Cully le sonrió, le estrechó la mano.

– No conozco a su hijo, pero su hermano es amigo mío. Irá a visitarme a Las Vegas a fin de mes. Pero no se preocupe, yo me ocuparé de él. No tendrá problemas.

Vio que Eli Hemsi le miraba calculadoramente. Sí, era el momento de contárselo todo.

– Ya que no puede usted ayudarme -dijo Cully-, tendré que proporcionarle a Merlyn un buen abogado. Supongo que el fiscal del distrito le habrá dicho que Merlyn se confesará culpable y obtendrá una condena condicional. Y se descubrirá todo el pastel, con lo que su hijo no sólo obtendrá inmunidad sino que nunca tendrá que volver al ejército. Puede ser que suceda eso. Pero Merlyn no se declarará culpable. Habrá un juicio. Su hijo deberá comparecer ante un tribunal público. Y tendrá que declarar. Habrá mucha publicidad. Sé que eso a usted no le molesta, pero los periódicos querrán saber dónde está su hijo Paul y qué hace. Me da igual quién le haya prometido lo que le hayan prometido, su hijo tendrá que ir al ejército. La prensa presionará demasiado. Y luego, además de todo eso, usted y su hijo tendrán enemigos. Utilizando su propia frase: «Le haré a usted desgraciado el resto de su vida».
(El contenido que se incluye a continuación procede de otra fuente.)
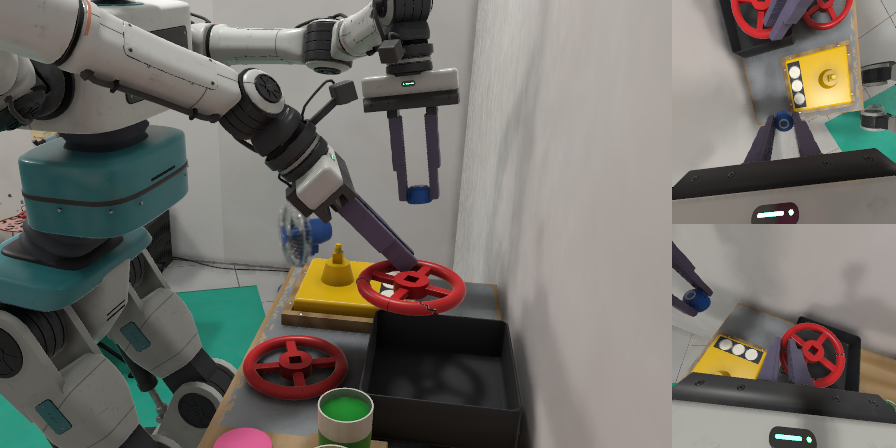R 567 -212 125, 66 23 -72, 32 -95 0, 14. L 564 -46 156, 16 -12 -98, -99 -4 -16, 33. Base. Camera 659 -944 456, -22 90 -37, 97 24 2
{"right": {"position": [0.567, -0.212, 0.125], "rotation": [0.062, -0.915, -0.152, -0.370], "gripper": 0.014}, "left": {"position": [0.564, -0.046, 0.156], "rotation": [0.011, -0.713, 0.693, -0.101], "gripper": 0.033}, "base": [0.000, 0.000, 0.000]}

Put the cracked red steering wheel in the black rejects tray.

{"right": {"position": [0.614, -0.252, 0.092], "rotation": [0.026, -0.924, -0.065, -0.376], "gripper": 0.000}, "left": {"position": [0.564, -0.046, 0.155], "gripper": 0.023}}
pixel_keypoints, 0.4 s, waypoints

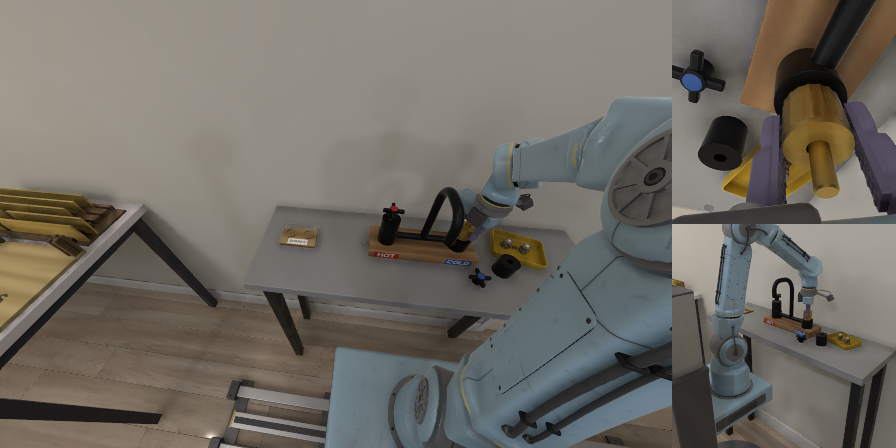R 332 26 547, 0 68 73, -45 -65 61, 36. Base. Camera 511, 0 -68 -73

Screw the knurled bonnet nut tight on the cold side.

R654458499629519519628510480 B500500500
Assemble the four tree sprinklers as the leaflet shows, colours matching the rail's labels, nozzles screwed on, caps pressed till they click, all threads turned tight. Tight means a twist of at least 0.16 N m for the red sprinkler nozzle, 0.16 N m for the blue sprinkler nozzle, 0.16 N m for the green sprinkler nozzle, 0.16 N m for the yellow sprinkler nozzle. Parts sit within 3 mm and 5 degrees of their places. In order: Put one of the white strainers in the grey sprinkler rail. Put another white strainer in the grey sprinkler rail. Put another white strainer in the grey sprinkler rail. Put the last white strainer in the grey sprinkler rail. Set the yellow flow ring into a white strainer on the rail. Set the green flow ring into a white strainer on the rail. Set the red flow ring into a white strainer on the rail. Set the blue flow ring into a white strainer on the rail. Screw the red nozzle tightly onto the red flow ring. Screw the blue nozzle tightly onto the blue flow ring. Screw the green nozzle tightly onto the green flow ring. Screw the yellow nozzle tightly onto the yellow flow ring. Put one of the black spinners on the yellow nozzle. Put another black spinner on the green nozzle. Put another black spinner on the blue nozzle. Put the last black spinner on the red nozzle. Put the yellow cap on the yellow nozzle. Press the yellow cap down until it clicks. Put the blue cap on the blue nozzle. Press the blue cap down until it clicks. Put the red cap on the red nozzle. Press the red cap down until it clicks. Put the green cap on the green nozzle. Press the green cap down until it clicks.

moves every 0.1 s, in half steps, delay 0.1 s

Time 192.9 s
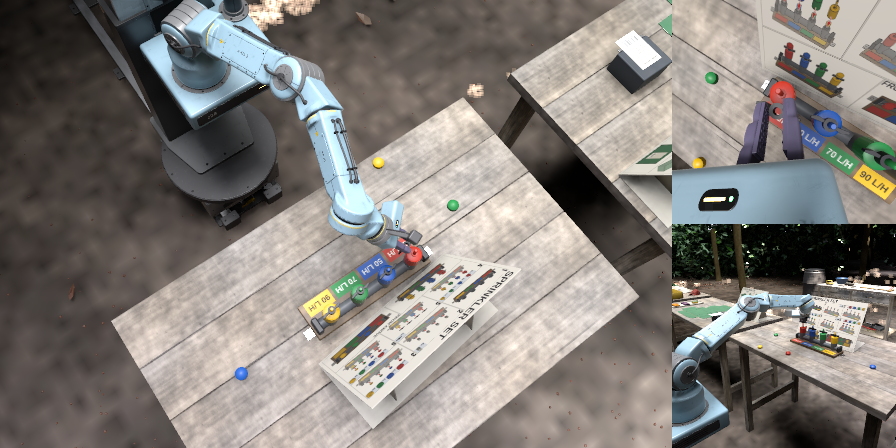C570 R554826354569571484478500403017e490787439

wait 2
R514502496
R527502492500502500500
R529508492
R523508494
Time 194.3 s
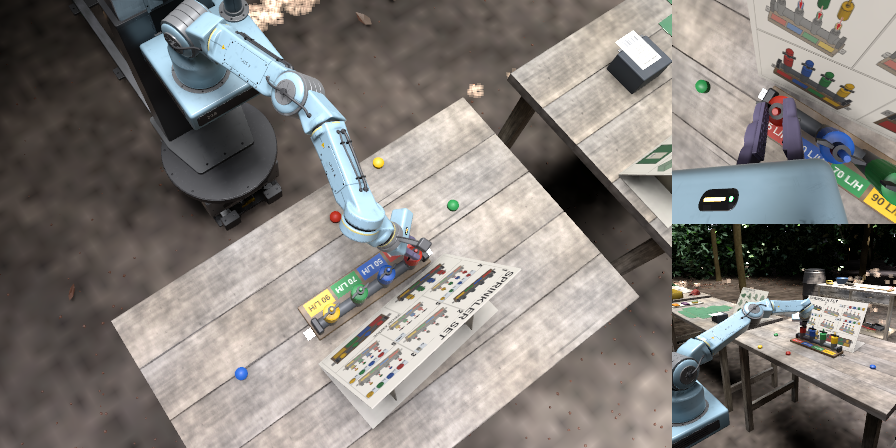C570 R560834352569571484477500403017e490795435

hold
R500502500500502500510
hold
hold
Una vez expuesta abiertamente la amenaza, Hemsi se retrepó en la silla y miró fijamente a Cully. Su rostro macizo y arrugado revelaba más tristeza que cólera. Así que Cully insistió:

– Usted tiene contactos. Hable con ellos y escuche sus consejos. Infórmese sobre mí. Dígales que trabajo para Gronevelt, del Hotel Xanadú. Si ellos están de acuerdo con usted y llaman a Gronevelt, nada podré hacer yo, pero estará en deuda con ellos.

– ¿Dice usted que todo irá bien si mi hijo hace lo que usted pide?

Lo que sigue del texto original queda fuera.